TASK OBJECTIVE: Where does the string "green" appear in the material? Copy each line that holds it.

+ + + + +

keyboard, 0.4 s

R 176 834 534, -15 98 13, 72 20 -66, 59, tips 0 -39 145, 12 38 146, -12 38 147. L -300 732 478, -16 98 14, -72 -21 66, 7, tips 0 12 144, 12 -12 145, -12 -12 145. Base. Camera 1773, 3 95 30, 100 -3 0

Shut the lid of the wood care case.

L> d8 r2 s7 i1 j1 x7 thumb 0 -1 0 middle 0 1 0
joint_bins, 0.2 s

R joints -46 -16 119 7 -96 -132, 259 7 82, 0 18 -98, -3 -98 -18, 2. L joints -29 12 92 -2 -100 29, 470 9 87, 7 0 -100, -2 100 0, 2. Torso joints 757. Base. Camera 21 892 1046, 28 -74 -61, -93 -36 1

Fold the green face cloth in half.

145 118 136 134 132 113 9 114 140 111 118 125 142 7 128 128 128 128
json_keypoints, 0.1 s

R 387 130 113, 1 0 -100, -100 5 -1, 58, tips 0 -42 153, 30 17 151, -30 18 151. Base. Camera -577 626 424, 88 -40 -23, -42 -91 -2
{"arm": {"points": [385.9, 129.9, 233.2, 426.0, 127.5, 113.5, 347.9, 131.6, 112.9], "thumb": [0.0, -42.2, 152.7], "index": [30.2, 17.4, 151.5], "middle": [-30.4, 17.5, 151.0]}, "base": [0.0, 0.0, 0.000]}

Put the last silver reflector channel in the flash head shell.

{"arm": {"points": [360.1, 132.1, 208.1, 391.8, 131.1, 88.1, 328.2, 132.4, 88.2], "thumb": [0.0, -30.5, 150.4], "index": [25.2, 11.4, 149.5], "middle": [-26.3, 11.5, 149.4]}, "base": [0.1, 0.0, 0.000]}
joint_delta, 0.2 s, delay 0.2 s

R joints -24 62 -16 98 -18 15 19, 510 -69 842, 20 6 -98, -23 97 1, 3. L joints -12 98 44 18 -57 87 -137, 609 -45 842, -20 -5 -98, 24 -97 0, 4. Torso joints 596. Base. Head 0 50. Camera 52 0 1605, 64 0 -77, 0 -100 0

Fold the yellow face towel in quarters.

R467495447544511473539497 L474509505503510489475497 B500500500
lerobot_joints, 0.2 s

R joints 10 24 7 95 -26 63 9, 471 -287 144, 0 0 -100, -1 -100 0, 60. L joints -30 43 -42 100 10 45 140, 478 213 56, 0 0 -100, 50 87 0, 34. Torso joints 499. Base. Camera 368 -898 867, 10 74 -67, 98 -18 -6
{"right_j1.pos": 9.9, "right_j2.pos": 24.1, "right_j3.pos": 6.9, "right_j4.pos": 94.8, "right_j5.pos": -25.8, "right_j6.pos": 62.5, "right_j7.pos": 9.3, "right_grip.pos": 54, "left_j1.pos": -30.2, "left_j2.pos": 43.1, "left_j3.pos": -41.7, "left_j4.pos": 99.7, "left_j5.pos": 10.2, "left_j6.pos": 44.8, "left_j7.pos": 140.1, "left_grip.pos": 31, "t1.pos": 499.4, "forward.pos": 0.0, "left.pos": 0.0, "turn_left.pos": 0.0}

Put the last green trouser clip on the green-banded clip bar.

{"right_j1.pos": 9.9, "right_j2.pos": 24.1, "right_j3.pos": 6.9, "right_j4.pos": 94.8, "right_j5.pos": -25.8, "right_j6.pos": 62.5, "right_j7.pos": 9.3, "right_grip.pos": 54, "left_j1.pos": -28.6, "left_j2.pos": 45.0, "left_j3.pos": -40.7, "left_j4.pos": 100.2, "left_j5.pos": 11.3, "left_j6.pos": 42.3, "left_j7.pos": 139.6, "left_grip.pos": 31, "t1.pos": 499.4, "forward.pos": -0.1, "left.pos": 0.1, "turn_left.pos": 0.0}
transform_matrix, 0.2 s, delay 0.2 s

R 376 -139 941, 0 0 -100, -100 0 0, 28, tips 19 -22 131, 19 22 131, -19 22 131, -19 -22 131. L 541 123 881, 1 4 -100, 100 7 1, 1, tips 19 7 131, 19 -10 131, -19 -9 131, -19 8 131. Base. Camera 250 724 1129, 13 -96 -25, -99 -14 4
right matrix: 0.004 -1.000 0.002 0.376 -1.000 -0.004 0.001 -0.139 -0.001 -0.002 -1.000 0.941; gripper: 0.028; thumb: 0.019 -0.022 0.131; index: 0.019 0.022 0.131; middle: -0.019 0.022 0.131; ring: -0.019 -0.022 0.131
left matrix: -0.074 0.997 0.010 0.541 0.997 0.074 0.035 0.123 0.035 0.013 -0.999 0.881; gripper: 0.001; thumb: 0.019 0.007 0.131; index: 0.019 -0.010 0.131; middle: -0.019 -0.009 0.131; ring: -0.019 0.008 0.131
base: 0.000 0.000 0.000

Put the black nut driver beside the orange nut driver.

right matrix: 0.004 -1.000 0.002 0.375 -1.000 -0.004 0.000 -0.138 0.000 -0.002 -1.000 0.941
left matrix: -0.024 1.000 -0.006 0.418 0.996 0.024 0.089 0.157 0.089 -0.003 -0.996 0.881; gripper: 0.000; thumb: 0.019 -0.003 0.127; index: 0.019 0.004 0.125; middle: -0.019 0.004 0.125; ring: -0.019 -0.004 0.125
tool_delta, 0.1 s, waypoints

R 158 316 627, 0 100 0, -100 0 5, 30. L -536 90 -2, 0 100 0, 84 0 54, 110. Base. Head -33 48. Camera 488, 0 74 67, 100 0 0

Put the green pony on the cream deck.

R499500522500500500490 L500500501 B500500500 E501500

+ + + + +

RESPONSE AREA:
Fold the green face cloth in half.
Put the last green trouser clip on the green-banded clip bar.
Put the green pony on the cream deck.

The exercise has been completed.